MOLE: Metadata Extraction and Validation in Scientific Papers Using LLMs
- URL: http://arxiv.org/abs/2505.19800v1
- Date: Mon, 26 May 2025 10:31:26 GMT
- Title: MOLE: Metadata Extraction and Validation in Scientific Papers Using LLMs
- Authors: Zaid Alyafeai, Maged S. Al-Shaibani, Bernard Ghanem,
- Abstract summary: MOLE is a framework that automatically extracts metadata attributes from scientific papers covering datasets of languages other than Arabic.<n>Our methodology processes entire documents across multiple input formats and incorporates robust validation mechanisms for consistent output.
- Score: 54.5729817345543
- License: http://creativecommons.org/licenses/by/4.0/
- Abstract: Metadata extraction is essential for cataloging and preserving datasets, enabling effective research discovery and reproducibility, especially given the current exponential growth in scientific research. While Masader (Alyafeai et al.,2021) laid the groundwork for extracting a wide range of metadata attributes from Arabic NLP datasets' scholarly articles, it relies heavily on manual annotation. In this paper, we present MOLE, a framework that leverages Large Language Models (LLMs) to automatically extract metadata attributes from scientific papers covering datasets of languages other than Arabic. Our schema-driven methodology processes entire documents across multiple input formats and incorporates robust validation mechanisms for consistent output.
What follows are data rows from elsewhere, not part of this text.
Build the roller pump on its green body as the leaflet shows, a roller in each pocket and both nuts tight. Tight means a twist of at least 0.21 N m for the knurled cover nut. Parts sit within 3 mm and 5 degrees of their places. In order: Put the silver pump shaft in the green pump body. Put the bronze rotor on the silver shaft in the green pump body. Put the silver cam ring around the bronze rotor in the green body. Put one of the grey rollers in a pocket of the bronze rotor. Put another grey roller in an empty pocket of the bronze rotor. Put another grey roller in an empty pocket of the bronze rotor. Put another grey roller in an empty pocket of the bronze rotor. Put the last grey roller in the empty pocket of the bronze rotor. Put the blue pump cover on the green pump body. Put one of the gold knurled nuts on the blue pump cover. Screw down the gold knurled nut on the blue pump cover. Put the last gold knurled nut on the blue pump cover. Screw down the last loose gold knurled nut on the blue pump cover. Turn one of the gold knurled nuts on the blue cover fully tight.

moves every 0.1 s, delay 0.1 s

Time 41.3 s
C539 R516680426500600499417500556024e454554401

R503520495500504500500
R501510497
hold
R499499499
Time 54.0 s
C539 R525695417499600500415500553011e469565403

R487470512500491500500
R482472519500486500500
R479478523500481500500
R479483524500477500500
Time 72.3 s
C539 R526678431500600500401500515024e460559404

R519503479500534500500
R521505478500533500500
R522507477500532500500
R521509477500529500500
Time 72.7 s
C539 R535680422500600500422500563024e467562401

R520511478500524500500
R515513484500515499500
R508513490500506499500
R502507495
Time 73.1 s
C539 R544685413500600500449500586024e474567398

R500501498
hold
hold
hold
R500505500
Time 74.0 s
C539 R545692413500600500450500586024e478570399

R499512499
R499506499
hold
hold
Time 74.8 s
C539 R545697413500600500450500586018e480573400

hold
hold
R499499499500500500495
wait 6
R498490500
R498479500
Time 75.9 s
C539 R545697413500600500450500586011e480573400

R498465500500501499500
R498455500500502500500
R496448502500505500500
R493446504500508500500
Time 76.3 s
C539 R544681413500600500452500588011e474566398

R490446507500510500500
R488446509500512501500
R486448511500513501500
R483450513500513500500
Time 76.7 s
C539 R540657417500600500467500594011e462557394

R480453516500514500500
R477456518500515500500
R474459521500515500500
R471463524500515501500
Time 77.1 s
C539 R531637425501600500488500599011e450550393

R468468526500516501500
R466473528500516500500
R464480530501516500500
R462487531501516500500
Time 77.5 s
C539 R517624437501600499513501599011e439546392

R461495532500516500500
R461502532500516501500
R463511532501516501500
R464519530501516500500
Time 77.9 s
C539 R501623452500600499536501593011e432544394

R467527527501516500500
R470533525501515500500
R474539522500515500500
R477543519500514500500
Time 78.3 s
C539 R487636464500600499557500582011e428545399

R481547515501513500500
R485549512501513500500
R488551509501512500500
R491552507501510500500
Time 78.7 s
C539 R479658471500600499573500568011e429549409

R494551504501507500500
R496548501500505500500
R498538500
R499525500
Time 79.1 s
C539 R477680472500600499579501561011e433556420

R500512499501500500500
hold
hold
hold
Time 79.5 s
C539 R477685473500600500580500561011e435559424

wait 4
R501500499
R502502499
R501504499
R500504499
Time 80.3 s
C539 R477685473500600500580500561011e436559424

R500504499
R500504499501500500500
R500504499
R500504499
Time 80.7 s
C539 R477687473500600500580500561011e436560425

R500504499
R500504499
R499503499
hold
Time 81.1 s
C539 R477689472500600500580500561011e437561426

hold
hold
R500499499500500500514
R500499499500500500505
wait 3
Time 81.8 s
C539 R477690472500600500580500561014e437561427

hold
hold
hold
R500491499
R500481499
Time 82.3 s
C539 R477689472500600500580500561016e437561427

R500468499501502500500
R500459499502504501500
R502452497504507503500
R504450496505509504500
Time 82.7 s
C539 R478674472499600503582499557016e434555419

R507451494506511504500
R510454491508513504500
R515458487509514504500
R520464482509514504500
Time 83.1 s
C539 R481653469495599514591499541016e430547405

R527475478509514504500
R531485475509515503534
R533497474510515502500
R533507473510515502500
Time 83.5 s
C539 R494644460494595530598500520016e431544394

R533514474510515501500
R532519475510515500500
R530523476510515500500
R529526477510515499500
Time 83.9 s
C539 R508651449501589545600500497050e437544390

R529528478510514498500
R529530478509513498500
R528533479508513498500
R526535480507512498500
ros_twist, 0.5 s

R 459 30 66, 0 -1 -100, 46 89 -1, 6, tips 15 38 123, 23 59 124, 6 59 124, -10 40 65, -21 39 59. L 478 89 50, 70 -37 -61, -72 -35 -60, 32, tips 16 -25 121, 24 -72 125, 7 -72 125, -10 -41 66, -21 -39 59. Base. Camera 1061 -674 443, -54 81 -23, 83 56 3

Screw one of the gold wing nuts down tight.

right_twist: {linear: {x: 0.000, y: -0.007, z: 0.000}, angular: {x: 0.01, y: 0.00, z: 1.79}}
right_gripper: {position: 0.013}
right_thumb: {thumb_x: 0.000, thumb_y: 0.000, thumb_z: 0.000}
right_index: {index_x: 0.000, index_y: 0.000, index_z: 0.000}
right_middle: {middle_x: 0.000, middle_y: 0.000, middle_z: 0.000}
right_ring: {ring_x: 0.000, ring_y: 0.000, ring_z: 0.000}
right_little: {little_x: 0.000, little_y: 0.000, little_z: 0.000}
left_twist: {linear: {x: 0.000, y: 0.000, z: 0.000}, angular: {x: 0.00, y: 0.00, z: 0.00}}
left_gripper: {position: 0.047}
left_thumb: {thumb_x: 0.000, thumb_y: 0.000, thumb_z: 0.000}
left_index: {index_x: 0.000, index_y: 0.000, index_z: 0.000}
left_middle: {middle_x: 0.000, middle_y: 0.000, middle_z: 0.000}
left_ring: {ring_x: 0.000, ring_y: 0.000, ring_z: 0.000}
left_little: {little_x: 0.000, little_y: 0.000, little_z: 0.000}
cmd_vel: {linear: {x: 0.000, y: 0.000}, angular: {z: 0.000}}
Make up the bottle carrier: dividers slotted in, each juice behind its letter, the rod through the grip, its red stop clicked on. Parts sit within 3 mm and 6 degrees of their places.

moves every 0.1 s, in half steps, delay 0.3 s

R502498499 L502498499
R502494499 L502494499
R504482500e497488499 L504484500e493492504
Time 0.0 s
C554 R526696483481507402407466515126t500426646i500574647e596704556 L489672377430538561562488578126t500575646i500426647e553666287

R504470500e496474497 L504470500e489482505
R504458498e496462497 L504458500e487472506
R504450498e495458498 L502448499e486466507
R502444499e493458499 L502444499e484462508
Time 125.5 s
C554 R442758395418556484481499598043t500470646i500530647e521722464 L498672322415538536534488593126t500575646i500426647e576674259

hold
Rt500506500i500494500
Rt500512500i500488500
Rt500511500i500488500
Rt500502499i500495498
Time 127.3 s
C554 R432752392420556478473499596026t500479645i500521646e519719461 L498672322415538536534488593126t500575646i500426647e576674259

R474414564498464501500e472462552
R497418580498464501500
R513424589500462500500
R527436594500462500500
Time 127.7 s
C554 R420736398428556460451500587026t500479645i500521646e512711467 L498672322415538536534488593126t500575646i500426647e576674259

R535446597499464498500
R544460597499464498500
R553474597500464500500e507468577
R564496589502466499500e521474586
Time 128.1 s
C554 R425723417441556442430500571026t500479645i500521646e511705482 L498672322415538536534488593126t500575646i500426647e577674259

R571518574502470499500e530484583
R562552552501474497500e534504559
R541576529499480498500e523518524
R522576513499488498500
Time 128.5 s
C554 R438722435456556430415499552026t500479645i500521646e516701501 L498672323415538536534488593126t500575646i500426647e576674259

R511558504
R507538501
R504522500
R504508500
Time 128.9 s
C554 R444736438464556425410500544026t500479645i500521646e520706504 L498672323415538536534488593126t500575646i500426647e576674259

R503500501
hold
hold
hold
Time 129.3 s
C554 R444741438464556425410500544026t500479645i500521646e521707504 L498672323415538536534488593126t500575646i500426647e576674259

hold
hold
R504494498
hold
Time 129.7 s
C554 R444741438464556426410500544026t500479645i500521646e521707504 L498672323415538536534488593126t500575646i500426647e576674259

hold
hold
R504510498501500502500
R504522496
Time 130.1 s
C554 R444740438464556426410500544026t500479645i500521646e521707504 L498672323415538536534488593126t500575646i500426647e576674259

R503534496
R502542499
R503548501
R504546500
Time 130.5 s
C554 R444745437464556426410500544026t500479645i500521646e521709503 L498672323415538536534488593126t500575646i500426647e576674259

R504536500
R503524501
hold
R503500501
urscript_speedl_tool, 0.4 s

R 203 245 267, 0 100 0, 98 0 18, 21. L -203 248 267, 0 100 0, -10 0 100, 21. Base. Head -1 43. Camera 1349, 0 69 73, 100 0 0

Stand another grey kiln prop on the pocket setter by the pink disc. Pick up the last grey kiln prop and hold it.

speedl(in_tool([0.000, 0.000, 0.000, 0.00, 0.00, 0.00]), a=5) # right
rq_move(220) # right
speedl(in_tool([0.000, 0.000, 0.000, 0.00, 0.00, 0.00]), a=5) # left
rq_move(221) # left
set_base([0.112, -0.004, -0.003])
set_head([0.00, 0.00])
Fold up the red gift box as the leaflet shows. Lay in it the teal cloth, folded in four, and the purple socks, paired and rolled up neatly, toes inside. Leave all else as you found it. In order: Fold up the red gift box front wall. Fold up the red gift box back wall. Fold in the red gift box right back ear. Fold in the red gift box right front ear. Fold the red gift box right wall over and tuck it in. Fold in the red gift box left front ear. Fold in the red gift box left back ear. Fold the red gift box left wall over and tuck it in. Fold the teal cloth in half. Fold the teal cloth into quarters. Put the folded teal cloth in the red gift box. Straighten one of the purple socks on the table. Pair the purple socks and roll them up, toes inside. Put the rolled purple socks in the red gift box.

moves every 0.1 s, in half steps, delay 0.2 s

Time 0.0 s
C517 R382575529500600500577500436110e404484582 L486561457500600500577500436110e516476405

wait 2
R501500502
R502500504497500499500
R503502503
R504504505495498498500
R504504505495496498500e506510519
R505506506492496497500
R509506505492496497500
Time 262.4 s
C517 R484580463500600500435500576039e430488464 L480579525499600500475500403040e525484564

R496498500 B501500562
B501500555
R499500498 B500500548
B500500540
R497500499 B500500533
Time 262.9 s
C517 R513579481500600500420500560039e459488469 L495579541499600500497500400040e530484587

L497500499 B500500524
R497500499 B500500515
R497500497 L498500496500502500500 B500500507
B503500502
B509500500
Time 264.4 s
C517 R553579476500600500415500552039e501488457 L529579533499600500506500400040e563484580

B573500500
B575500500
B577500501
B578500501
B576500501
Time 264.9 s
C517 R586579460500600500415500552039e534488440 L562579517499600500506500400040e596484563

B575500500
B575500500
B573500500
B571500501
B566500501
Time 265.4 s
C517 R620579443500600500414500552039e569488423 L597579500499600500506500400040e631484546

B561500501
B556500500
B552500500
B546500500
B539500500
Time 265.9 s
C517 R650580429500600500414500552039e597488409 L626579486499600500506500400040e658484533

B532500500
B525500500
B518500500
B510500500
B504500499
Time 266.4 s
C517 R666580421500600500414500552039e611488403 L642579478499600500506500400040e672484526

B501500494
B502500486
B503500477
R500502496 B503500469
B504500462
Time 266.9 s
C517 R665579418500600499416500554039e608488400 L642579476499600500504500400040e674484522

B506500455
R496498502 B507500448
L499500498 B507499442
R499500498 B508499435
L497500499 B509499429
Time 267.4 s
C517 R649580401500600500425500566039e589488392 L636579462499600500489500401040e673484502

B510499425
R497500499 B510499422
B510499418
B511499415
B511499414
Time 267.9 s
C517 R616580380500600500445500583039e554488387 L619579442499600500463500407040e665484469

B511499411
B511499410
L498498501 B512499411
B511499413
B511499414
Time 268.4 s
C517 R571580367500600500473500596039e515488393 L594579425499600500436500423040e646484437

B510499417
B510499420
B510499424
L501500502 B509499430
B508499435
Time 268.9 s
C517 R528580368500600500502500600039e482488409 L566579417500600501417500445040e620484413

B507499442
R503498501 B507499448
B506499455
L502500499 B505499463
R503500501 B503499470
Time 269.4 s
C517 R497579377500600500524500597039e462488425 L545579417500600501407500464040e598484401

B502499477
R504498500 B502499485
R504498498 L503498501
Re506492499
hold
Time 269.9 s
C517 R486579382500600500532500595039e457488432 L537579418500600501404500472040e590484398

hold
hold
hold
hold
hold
Additionally, we introduce a new benchmark to evaluate the research progress on this task. Through systematic analysis of context length, few-shot learning, and web browsing integration, we demonstrate that modern LLMs show promising results in automating this task, highlighting the need for further future work improvements to ensure consistent and reliable performance. We release the code: https://github.com/IVUL-KAUST/MOLE and dataset: https://huggingface.co/datasets/IVUL-KAUST/MOLE for the research community.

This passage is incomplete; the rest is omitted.